17. The stent delivery system according to claim 10, wherein the operation unit includes a roller intermittent rotation mechanism which imparts a rotation resistance to the operation rotary roller and enables intermittent rotation of the roller.

18. The stent delivery system according to claim 10, wherein the means for releasably holding the proximal end portion of the stent includes a distal-side contact section and a proximal-side contact section which are both fixed to the inner tube body, the distal-side contact section being positioned distally of the proximal end portion of the stent and configured so that the distal-side contact section does not enter the side-wall openings of the stent, the proximal-side contact section being proximally spaced from the distal-side contact section, the stent possessing a proximal-most end positioned between the distal-side contact section and the proximal-side contact section, and the proximal-side contact section being contactable with the proximal end of the stent.

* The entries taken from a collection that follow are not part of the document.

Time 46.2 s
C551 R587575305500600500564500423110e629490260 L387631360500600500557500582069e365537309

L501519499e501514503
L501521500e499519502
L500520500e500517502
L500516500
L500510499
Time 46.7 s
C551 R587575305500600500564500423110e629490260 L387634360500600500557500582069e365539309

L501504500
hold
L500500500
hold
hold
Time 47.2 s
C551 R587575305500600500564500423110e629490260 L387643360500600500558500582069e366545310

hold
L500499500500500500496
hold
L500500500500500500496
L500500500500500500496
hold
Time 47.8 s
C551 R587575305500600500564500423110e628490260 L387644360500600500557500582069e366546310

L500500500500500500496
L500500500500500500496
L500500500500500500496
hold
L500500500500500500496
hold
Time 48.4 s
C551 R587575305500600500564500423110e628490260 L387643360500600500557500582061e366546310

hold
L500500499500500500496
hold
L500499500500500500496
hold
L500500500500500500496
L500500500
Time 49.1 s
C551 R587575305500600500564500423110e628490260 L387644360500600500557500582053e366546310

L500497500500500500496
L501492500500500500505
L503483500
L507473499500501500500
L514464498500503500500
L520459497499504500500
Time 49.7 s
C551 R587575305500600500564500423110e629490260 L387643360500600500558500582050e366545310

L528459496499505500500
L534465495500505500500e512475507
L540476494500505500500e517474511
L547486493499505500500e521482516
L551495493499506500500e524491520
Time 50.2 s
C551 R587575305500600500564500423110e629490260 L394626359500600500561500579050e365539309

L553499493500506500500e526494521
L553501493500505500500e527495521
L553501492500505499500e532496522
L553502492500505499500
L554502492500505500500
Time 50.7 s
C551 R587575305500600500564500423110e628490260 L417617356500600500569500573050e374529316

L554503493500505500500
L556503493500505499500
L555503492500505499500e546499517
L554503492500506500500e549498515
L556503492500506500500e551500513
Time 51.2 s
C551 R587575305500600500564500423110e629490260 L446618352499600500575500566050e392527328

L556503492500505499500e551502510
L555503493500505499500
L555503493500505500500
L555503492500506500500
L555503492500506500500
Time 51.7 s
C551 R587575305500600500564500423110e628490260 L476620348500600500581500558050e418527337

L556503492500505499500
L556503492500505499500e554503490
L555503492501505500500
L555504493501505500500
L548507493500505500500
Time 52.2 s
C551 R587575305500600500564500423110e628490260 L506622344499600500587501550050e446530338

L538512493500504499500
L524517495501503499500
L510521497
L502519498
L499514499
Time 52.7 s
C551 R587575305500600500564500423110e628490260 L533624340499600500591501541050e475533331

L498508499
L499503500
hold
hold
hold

19. The stent delivery system according to claim 18, wherein as a part of the means for releasably holding the proximal end portion of the stent, the stent includes a proximal-end inwardly projecting section projecting inwardly toward the distal-side tube and being contactable with the distal-side contact section, the proximal-end inwardly projecting section being located between the distal-side contact section and the proximal-side contact section.

20. The stent delivery system according to claim 10, wherein the means for releasably holding the proximal end portion of the stent includes an elastic member disposed on the inner tube body at a position axially overlapping with at least a proximal end portion of the stent and which presses the stent outwardly toward the stent-accommodating tube body so that the stent is gripped between the elastic member and the stent-accommodating tube body and is slidable relative to the stent-accommodating tube body.